Organize scanpath and fixation features for the model.

Parameters:

Name	Type	Description	Default
`fixation_features`	`Tensor`	Tensor of fixation features indexed by scanpath position	required
`ia_features`	`Tensor`	Tensor of interest area features indexed by word position	required

Returns:

Name	Type	Description
`features_by_sp_idx`	`Tensor`	Features indexed by scanpath position (8 features)
`features_by_word_idx`	`Tensor`	Features indexed by word position (2 features)

Source code in src/models/plm_as_f_model.py

def organise_sp_fixation_features(
    self, fixation_features: torch.Tensor, ia_features: torch.Tensor
) -> tuple[torch.Tensor, torch.Tensor]:
    """
    Organize scanpath and fixation features for the model.

    Args:
        fixation_features: Tensor of fixation features indexed by scanpath position
        ia_features: Tensor of interest area features indexed by word position

    Returns:
        features_by_sp_idx: Features indexed by scanpath position (8 features)
        features_by_word_idx: Features indexed by word position (2 features)
    """

    # Create safe feature getters
    def get_fix_feat(name: str) -> torch.Tensor:
        if name not in self.fixation_feature_indices:
            raise ValueError(
                f"Feature '{name}' not found in fixation_features. "
                f'Available: {list(self.fixation_feature_indices.keys())}'
            )
        return fixation_features[..., self.fixation_feature_indices[name]]

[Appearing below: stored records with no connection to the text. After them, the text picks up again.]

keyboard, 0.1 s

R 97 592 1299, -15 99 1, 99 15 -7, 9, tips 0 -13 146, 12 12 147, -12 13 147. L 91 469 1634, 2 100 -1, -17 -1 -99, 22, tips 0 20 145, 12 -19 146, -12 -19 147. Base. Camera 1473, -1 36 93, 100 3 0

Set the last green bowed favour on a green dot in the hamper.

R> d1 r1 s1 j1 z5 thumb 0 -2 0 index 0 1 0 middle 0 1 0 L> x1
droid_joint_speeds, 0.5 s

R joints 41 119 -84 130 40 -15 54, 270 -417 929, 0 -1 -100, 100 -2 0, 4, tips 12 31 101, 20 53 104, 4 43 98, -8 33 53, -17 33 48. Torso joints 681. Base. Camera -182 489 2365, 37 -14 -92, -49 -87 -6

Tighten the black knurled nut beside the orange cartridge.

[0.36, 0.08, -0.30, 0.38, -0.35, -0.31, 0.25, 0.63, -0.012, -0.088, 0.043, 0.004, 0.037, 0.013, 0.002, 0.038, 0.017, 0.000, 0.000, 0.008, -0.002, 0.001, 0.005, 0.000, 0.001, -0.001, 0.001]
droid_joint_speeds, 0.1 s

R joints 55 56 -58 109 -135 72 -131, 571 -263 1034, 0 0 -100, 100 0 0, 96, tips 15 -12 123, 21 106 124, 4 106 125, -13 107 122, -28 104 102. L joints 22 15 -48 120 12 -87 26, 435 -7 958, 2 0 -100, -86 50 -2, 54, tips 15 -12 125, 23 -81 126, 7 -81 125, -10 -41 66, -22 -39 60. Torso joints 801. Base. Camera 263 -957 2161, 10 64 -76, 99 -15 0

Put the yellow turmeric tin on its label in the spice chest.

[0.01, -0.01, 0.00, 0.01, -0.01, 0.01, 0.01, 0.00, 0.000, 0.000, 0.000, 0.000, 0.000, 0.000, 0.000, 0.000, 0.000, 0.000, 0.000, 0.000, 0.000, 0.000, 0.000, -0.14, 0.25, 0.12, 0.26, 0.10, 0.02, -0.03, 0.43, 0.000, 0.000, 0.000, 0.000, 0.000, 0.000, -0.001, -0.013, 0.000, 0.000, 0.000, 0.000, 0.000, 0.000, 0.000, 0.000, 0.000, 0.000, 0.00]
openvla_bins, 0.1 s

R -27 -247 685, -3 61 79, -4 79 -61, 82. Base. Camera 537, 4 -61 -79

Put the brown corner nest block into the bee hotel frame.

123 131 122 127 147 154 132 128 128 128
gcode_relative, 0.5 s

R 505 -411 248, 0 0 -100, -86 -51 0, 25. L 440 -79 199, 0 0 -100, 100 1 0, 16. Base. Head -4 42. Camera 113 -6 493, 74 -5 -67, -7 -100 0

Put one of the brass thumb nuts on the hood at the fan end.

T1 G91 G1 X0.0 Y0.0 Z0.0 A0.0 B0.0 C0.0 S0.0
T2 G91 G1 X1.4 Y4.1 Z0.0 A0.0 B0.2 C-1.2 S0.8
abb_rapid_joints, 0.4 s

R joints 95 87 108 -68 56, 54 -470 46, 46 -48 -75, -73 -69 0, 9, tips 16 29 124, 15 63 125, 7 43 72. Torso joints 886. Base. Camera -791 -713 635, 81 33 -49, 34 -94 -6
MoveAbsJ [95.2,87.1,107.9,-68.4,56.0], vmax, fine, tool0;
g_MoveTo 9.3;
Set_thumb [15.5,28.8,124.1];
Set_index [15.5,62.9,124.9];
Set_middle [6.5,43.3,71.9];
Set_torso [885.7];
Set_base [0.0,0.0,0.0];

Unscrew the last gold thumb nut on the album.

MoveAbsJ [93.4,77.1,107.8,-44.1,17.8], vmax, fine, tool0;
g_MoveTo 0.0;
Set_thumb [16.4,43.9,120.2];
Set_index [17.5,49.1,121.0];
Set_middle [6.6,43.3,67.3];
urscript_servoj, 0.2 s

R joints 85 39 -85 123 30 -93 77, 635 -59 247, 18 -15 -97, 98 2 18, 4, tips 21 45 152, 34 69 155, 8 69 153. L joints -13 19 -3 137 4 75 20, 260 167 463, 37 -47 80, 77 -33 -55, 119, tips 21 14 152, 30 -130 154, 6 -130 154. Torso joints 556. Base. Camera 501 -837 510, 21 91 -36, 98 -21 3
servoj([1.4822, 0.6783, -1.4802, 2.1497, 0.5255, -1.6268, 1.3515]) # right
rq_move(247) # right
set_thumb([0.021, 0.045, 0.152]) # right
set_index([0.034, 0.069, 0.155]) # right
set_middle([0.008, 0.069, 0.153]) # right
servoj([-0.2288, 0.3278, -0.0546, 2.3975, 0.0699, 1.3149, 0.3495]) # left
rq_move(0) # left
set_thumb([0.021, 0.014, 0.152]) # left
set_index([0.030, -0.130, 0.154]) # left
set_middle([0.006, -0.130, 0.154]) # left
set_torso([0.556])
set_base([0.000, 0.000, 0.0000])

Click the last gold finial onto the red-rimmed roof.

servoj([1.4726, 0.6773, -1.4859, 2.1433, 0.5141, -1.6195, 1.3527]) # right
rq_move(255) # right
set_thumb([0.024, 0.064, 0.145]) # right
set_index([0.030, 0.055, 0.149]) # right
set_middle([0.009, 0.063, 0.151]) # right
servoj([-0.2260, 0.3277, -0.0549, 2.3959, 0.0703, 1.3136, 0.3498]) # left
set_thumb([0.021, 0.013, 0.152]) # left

    def get_eye_feat(name: str) -> torch.Tensor:
        if name not in self.eye_feature_indices:
            raise ValueError(
                f"Feature '{name}' not found in eye_features. "
                f'Available: {list(self.eye_feature_indices.keys())}'
            )
        return ia_features[..., self.eye_feature_indices[name]]

    features_by_sp_idx = []
    features_by_word_idx = []

    # Following the PLMAS-F paper:
    # 1. Horizontal position of the fixation (CURRENT_FIX_Y) - fixation_features
    features_by_sp_idx.append(get_fix_feat('CURRENT_FIX_Y'))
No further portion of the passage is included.